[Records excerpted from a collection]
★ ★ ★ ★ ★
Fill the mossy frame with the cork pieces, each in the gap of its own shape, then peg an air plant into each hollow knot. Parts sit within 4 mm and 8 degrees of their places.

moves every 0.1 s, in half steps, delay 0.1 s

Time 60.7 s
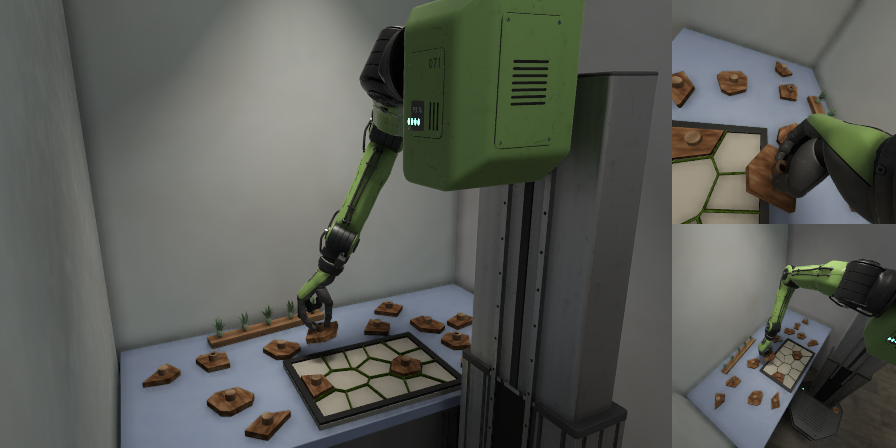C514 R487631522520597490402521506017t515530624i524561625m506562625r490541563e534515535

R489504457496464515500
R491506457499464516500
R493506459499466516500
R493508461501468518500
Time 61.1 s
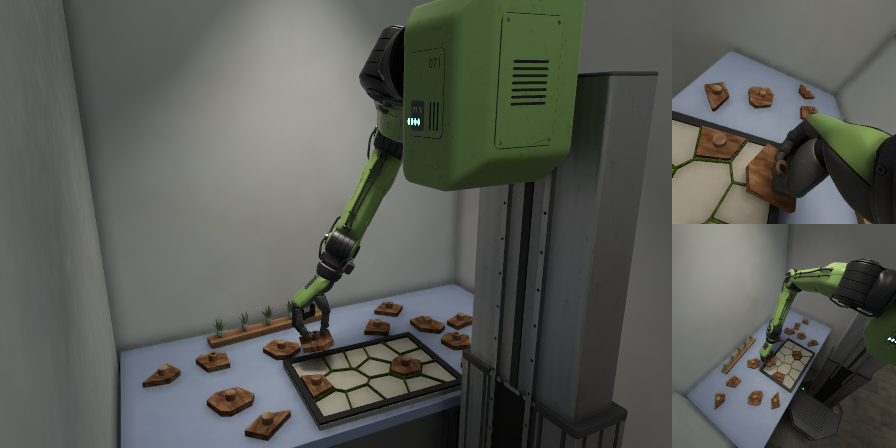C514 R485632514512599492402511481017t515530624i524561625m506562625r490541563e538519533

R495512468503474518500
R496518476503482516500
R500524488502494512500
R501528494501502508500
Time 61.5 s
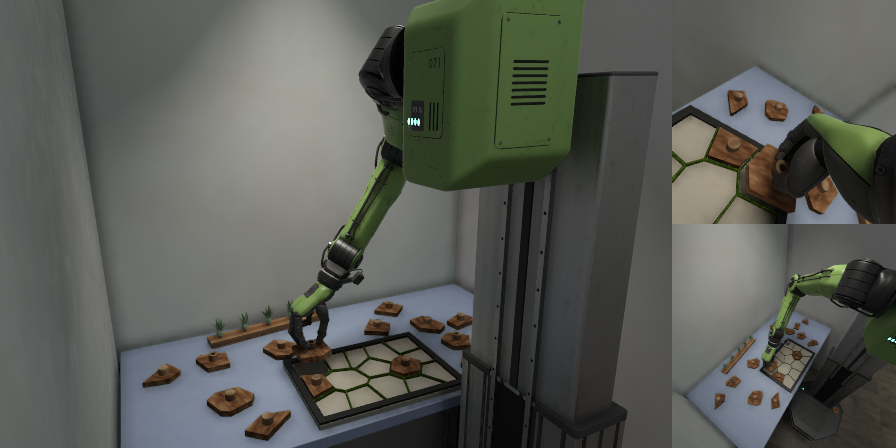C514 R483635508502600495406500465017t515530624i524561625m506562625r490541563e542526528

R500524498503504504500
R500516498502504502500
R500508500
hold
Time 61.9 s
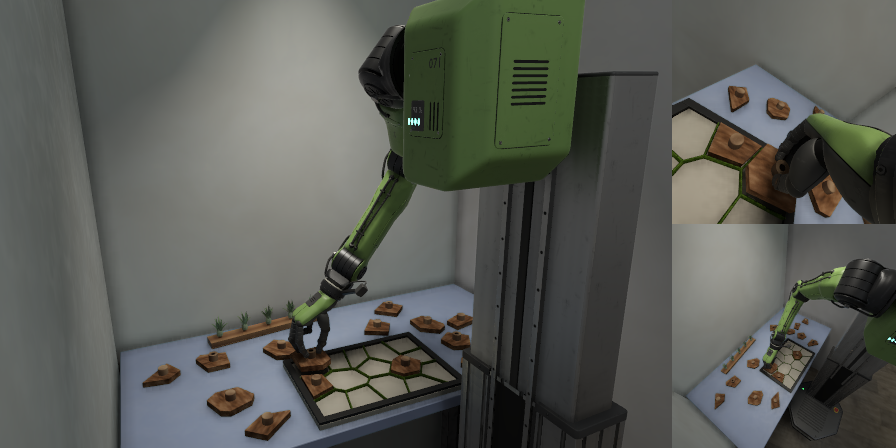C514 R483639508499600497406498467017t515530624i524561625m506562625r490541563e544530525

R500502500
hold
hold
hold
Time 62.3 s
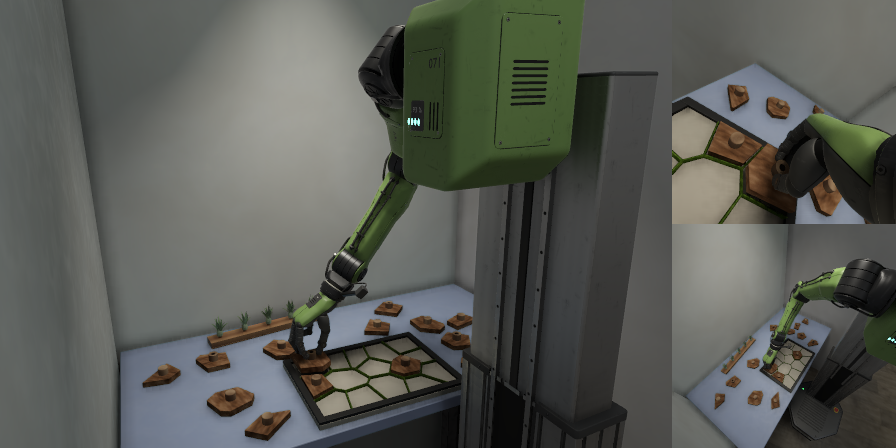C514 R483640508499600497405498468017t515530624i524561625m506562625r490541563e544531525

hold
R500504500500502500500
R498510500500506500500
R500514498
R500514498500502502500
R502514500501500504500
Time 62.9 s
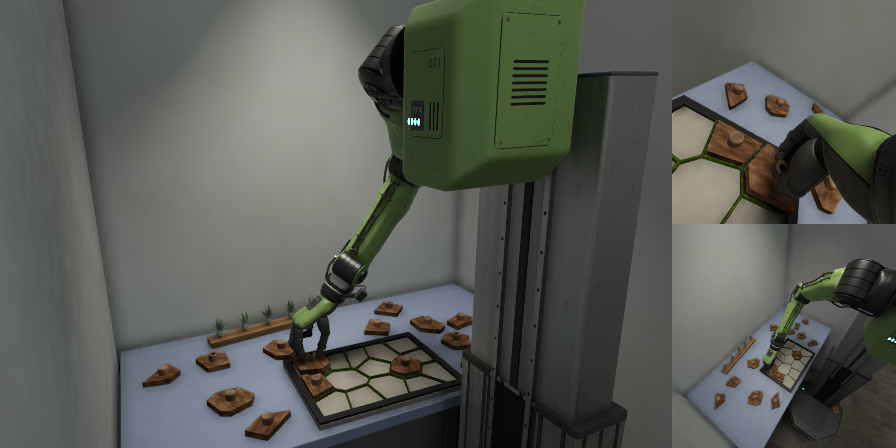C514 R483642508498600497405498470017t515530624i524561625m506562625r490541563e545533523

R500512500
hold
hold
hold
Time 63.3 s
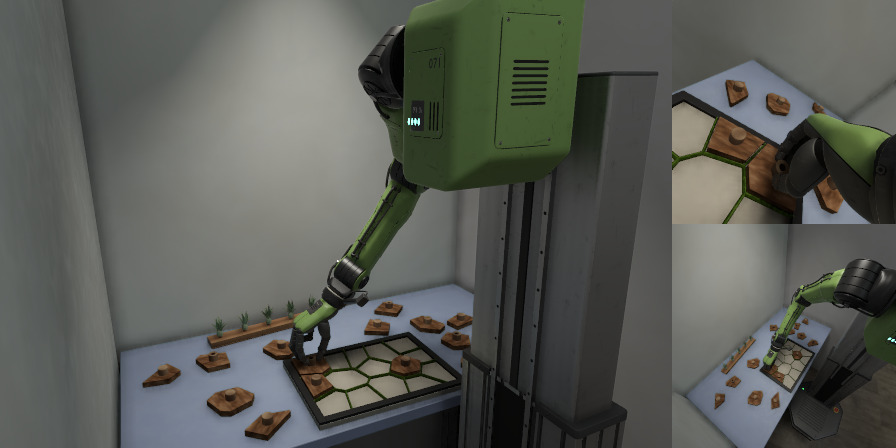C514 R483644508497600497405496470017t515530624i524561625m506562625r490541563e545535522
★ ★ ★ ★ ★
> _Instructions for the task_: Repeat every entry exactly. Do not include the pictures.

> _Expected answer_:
Fill the mossy frame with the cork pieces, each in the gap of its own shape, then peg an air plant into each hollow knot. Parts sit within 4 mm and 8 degrees of their places.

moves every 0.1 s, in half steps, delay 0.1 s

Time 60.7 s
C514 R487631522520597490402521506017t515530624i524561625m506562625r490541563e534515535

R489504457496464515500
R491506457499464516500
R493506459499466516500
R493508461501468518500
Time 61.1 s
C514 R485632514512599492402511481017t515530624i524561625m506562625r490541563e538519533

R495512468503474518500
R496518476503482516500
R500524488502494512500
R501528494501502508500
Time 61.5 s
C514 R483635508502600495406500465017t515530624i524561625m506562625r490541563e542526528

R500524498503504504500
R500516498502504502500
R500508500
hold
Time 61.9 s
C514 R483639508499600497406498467017t515530624i524561625m506562625r490541563e544530525

R500502500
hold
hold
hold
Time 62.3 s
C514 R483640508499600497405498468017t515530624i524561625m506562625r490541563e544531525

hold
R500504500500502500500
R498510500500506500500
R500514498
R500514498500502502500
R502514500501500504500
Time 62.9 s
C514 R483642508498600497405498470017t515530624i524561625m506562625r490541563e545533523

R500512500
hold
hold
hold
Time 63.3 s
C514 R483644508497600497405496470017t515530624i524561625m506562625r490541563e545535522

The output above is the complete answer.